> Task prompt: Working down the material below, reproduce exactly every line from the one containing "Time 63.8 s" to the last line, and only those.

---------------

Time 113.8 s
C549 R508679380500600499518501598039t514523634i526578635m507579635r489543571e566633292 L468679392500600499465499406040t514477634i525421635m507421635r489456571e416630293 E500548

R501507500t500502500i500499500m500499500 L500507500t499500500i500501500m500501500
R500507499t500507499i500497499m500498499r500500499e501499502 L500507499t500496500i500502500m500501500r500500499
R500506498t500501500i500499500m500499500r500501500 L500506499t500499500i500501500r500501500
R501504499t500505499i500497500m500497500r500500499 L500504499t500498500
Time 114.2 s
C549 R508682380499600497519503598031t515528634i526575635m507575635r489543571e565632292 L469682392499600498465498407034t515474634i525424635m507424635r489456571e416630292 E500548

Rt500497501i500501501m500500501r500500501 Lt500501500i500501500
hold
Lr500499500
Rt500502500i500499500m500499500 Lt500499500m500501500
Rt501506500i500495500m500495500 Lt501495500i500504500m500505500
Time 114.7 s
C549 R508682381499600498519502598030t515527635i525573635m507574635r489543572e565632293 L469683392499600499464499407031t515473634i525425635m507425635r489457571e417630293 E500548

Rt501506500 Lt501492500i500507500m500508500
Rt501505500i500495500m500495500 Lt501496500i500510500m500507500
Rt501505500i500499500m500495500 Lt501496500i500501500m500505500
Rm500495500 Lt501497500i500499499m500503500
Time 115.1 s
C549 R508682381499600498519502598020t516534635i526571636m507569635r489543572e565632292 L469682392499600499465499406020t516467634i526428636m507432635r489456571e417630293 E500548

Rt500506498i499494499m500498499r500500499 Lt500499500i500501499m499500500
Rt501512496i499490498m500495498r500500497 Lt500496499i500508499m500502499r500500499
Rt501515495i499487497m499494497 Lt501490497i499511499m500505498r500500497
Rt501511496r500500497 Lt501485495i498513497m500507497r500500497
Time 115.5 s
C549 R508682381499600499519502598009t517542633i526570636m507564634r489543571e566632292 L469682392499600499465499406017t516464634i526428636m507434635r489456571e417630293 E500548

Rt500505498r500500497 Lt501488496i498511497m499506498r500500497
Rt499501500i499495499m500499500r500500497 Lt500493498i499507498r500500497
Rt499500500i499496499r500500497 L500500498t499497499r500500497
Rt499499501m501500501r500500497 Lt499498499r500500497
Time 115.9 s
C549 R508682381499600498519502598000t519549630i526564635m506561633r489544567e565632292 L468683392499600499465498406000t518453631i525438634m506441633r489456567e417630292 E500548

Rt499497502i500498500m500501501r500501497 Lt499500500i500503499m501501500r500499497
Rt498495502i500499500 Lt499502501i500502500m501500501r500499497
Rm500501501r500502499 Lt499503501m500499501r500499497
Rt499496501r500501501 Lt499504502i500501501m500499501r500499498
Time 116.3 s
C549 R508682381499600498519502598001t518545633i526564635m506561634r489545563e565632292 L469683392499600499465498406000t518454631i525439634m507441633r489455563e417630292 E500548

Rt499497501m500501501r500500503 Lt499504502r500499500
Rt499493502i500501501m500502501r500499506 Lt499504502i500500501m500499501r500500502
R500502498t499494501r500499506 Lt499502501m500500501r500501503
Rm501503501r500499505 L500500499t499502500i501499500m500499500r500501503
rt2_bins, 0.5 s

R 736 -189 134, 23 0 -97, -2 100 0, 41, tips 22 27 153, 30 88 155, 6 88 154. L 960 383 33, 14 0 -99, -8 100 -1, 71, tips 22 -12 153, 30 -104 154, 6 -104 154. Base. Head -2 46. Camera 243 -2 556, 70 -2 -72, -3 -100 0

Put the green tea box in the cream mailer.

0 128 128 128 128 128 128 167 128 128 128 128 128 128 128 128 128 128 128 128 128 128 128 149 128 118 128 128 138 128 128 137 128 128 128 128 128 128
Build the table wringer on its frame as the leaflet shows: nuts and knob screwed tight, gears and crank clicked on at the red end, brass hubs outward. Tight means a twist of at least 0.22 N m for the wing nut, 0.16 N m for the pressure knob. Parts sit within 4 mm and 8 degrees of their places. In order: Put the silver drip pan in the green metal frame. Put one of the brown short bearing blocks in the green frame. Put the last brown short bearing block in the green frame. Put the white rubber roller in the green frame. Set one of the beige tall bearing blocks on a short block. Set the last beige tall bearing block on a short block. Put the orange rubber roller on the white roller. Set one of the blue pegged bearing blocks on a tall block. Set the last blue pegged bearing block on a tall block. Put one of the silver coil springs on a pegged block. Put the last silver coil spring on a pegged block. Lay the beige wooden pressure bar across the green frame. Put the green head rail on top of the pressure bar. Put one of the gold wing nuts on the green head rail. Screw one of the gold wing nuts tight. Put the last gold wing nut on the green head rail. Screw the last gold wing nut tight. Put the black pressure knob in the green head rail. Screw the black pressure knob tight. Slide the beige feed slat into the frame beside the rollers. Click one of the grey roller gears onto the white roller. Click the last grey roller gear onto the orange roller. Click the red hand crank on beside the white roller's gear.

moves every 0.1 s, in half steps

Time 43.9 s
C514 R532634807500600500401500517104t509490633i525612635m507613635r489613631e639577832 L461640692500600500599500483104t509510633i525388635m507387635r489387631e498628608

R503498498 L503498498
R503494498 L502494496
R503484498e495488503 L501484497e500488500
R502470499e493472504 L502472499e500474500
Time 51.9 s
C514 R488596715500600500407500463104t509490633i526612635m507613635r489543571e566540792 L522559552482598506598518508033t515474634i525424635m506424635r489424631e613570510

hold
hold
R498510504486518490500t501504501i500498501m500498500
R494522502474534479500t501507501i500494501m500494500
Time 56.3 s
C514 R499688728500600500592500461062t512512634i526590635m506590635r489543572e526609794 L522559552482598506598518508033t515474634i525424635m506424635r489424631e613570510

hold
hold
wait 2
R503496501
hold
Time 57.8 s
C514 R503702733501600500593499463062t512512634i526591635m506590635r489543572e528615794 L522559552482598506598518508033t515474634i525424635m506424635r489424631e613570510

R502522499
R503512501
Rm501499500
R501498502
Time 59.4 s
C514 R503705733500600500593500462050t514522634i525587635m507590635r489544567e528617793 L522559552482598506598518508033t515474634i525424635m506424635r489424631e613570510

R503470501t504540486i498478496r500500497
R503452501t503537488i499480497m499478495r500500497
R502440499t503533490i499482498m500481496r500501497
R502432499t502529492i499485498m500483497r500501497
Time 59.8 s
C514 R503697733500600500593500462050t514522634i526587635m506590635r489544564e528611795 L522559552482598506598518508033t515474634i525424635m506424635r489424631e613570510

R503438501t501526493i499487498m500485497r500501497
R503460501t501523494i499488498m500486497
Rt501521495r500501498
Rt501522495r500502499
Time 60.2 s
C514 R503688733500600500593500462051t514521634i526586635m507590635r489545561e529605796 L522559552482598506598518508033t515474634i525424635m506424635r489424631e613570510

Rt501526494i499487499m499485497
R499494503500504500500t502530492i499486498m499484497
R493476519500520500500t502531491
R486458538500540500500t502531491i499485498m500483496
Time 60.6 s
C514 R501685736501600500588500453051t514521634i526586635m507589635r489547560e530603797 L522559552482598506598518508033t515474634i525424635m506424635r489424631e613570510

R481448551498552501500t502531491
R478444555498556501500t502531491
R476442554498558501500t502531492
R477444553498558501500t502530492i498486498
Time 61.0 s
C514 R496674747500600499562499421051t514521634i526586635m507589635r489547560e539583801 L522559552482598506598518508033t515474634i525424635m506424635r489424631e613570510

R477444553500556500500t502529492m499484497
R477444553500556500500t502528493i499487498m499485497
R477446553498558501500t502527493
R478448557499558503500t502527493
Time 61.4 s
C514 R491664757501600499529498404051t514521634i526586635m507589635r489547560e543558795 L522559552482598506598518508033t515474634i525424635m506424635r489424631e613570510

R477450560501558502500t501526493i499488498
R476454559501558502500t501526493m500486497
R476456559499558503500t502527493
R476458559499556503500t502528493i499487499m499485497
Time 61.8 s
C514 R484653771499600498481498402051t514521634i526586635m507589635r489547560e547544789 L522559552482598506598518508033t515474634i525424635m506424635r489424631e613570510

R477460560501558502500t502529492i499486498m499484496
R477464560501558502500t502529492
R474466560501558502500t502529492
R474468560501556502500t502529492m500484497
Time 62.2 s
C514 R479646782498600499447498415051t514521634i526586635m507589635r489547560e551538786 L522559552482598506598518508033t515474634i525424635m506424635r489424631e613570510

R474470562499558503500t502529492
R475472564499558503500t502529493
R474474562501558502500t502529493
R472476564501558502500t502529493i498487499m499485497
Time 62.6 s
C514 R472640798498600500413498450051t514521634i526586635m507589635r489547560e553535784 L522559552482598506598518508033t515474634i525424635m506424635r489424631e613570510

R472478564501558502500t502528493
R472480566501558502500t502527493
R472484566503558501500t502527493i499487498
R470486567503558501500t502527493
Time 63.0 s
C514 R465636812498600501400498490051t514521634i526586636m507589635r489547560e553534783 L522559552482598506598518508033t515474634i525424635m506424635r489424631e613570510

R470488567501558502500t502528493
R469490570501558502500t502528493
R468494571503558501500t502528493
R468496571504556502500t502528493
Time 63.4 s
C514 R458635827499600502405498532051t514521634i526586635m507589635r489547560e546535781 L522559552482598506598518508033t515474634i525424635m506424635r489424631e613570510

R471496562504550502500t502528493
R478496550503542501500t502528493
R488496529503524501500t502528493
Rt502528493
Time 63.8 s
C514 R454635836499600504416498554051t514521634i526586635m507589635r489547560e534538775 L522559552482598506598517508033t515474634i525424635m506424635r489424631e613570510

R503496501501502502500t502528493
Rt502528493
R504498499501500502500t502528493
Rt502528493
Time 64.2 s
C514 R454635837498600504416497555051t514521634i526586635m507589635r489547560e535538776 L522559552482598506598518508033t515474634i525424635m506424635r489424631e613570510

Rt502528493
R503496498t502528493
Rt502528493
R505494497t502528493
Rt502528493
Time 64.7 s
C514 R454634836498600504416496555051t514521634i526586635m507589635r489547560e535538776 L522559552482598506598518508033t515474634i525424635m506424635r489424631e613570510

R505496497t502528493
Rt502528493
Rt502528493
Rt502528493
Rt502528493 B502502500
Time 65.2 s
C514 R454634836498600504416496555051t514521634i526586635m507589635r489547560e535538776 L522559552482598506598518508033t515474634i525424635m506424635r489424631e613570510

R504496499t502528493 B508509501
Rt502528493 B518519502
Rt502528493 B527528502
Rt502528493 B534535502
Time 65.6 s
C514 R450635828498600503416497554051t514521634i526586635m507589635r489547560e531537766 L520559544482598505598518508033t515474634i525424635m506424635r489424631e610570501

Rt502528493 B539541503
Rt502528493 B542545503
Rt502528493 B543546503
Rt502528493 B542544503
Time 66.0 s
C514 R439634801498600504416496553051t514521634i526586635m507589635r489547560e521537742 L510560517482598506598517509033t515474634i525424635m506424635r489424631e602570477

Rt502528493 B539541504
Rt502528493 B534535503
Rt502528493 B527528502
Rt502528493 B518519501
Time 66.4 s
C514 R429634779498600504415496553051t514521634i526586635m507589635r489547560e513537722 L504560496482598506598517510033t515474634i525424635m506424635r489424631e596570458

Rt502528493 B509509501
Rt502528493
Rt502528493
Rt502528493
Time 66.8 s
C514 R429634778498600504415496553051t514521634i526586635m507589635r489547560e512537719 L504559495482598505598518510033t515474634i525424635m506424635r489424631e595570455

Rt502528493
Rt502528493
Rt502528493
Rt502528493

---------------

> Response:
Time 63.8 s
C514 R454635836499600504416498554051t514521634i526586635m507589635r489547560e534538775 L522559552482598506598517508033t515474634i525424635m506424635r489424631e613570510

R503496501501502502500t502528493
Rt502528493
R504498499501500502500t502528493
Rt502528493
Time 64.2 s
C514 R454635837498600504416497555051t514521634i526586635m507589635r489547560e535538776 L522559552482598506598518508033t515474634i525424635m506424635r489424631e613570510

Rt502528493
R503496498t502528493
Rt502528493
R505494497t502528493
Rt502528493
Time 64.7 s
C514 R454634836498600504416496555051t514521634i526586635m507589635r489547560e535538776 L522559552482598506598518508033t515474634i525424635m506424635r489424631e613570510

R505496497t502528493
Rt502528493
Rt502528493
Rt502528493
Rt502528493 B502502500
Time 65.2 s
C514 R454634836498600504416496555051t514521634i526586635m507589635r489547560e535538776 L522559552482598506598518508033t515474634i525424635m506424635r489424631e613570510

R504496499t502528493 B508509501
Rt502528493 B518519502
Rt502528493 B527528502
Rt502528493 B534535502
Time 65.6 s
C514 R450635828498600503416497554051t514521634i526586635m507589635r489547560e531537766 L520559544482598505598518508033t515474634i525424635m506424635r489424631e610570501

Rt502528493 B539541503
Rt502528493 B542545503
Rt502528493 B543546503
Rt502528493 B542544503
Time 66.0 s
C514 R439634801498600504416496553051t514521634i526586635m507589635r489547560e521537742 L510560517482598506598517509033t515474634i525424635m506424635r489424631e602570477

Rt502528493 B539541504
Rt502528493 B534535503
Rt502528493 B527528502
Rt502528493 B518519501
Time 66.4 s
C514 R429634779498600504415496553051t514521634i526586635m507589635r489547560e513537722 L504560496482598506598517510033t515474634i525424635m506424635r489424631e596570458

Rt502528493 B509509501
Rt502528493
Rt502528493
Rt502528493
Time 66.8 s
C514 R429634778498600504415496553051t514521634i526586635m507589635r489547560e512537719 L504559495482598505598518510033t515474634i525424635m506424635r489424631e595570455

Rt502528493
Rt502528493
Rt502528493
Rt502528493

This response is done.